J'ai en horreur les auteurs austères, les penseurs poussiéreux, les âmes de
plomb qui se prennent pour des oiseaux de haut vol !
Péguy, Claudel, Bernanos, voilà des pointures pontifiantes de nos
bibliothèques pétrifiées, des monstres de la pesante pensée, des astiqueurs d'airain, des
immensités littéraires aux lourdeurs de marécages, des océans de glaciales
sévérités générant des vagues d'un fracassant ennui...
Quelles mornes boursouflures ils incarnent sur cette Terre !
Ces montgolfières de gravité lestées de deuil et incapables d'humour peuvent
crever dans leur ciel de pierre !
Nous n'appartenons pas au même monde eux et moi. Ces grands hommes
solennels, véritables dindons-ballons gonflés d'obscures fumées et panthéonisés
par de doctes imbéciles, traînent en réalité du sable dans leurs semelles,
tandis que mes pieds d'ange ne sont qu'une joyeuse paire d'ailes.
Eux les marcheurs de chemins boueux, moi la plume de l'azur.
A ces chantres des brumes intérieures et adeptes des enfers cérébraux, vrais masochistes se complaisant dans leur folie névrotique, j’oppose le
lumineux Daudet et le délicieux Maupassant. Voilà de beaux songeurs simples, des
troubadours de la littérature et non pas de poisseuses bouses de vaches !
Oui, j’ose le clamer : les bardes raides et leur verbe alambiqué
m’emmerdent.
Les vérités d'ascètes sclérosés qu'ils essaient de nous asséner ne tiennent
nullement la route face à mon essor de pinson ! Un seul de mes gais sifflements
suffit à pulvériser les rochers mentaux de ces intellectuels à l’esprit torturé.
Leurs montagnes de certitudes aux cimes graves s'effondrent devant mon simple
roseau chantant.
De ces héros d'un siècle de morosités, je ne fais qu'une becquetée !
Alors qu'ils pourraient s'abreuver de légèretés et répandre de l'allégresse
tels de clairs papillons, ils infectent et infestent les maisons d'édition de
leurs productions morbides ! Ces amers cafards contaminent et pourrissent les
fleurs autour deux, propageant dans des collections de prestige la
grisaille logée dans leur tête.
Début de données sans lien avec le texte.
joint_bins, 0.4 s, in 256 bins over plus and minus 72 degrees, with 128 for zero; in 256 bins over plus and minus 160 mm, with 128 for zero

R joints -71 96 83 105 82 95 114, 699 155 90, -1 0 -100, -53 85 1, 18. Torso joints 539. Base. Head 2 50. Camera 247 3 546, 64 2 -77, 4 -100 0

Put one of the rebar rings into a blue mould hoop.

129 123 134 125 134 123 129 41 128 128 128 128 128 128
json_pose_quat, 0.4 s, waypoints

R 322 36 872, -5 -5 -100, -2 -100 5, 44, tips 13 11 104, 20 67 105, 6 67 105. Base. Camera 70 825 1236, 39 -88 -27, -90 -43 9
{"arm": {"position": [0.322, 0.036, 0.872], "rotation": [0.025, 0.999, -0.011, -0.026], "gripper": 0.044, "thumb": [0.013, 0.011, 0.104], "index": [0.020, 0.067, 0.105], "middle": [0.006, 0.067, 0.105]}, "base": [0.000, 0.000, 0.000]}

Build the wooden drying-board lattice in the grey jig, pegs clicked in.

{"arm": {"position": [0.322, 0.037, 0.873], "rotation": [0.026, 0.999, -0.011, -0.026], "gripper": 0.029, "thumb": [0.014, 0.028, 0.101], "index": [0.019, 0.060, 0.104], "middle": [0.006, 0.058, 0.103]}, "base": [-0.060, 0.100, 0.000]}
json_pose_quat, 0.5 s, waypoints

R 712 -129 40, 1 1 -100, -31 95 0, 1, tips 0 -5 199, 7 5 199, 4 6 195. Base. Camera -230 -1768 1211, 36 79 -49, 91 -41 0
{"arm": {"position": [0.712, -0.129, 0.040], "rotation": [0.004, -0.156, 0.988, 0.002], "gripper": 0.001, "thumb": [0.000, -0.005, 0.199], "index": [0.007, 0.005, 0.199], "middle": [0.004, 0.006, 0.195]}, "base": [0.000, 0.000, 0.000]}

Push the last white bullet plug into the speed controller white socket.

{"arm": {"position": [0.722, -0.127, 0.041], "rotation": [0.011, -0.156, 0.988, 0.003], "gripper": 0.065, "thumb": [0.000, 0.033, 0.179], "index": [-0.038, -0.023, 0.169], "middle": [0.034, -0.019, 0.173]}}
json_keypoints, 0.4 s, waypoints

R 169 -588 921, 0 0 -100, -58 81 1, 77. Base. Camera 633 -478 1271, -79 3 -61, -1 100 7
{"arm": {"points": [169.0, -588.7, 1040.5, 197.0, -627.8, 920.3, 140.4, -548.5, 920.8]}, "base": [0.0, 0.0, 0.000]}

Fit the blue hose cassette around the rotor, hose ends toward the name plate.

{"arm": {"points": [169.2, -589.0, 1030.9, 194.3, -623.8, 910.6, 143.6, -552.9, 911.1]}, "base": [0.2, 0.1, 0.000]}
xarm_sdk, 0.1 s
Ces adversaires de la fraîcheur n'ont pas l'air
d'aimer la vie, trop tourmentés qu’ils sont par leurs mots rances pleins de
prétentions. Ils ont une attirance tellement prononcée pour les salades
immangeables et les saloperies de chardons qu'ils aimeraient en faire bouffer à
tous les lecteurs ! Moi je ne goûte guère au pain sec de leur ciboulot
d'anti-rigolos.
Leurs livres sont des enclumes de chagrin sur les étagères, des poids d'un
écrasant métal de tristesse. Illustres mais taciturnes, augustes mais
déprimants, sérieux mais mortels... Je vomis sans remords ces indigestes
producteurs de patates pas cuites !
Je voue leurs démoralisants ouvrages au bûcher ! Avec jubilation je regarde
se consumer dans mon âtre leurs pavés de pure sinistrose. J'alimente ainsi
fructueusement mon foyer de leurs pages inutiles.
De leurs plus noires idées je fais un feu de joie !
Je transforme leurs écrits indélébiles en une divine flamme éphémère. Et la
lumière vengeresse qui résulte de cette incinération apporte la paix des lettres
sous mon toit. Volume après volume, leurs rêves sombres se volatilisent et
deviennent cendre sous mes yeux...
Ces flamboiements illuminent mes soirées.
Sachez-le, ces écrivains dont je brûle les oeuvres sans le moindre scrupule
ne sont dignes que de mon mépris destructeur.
Et une fois ma cheminée nettoyée de ces saletés, ils ne méritent plus que
l'éternel oubli des coeurs demeurés vivants.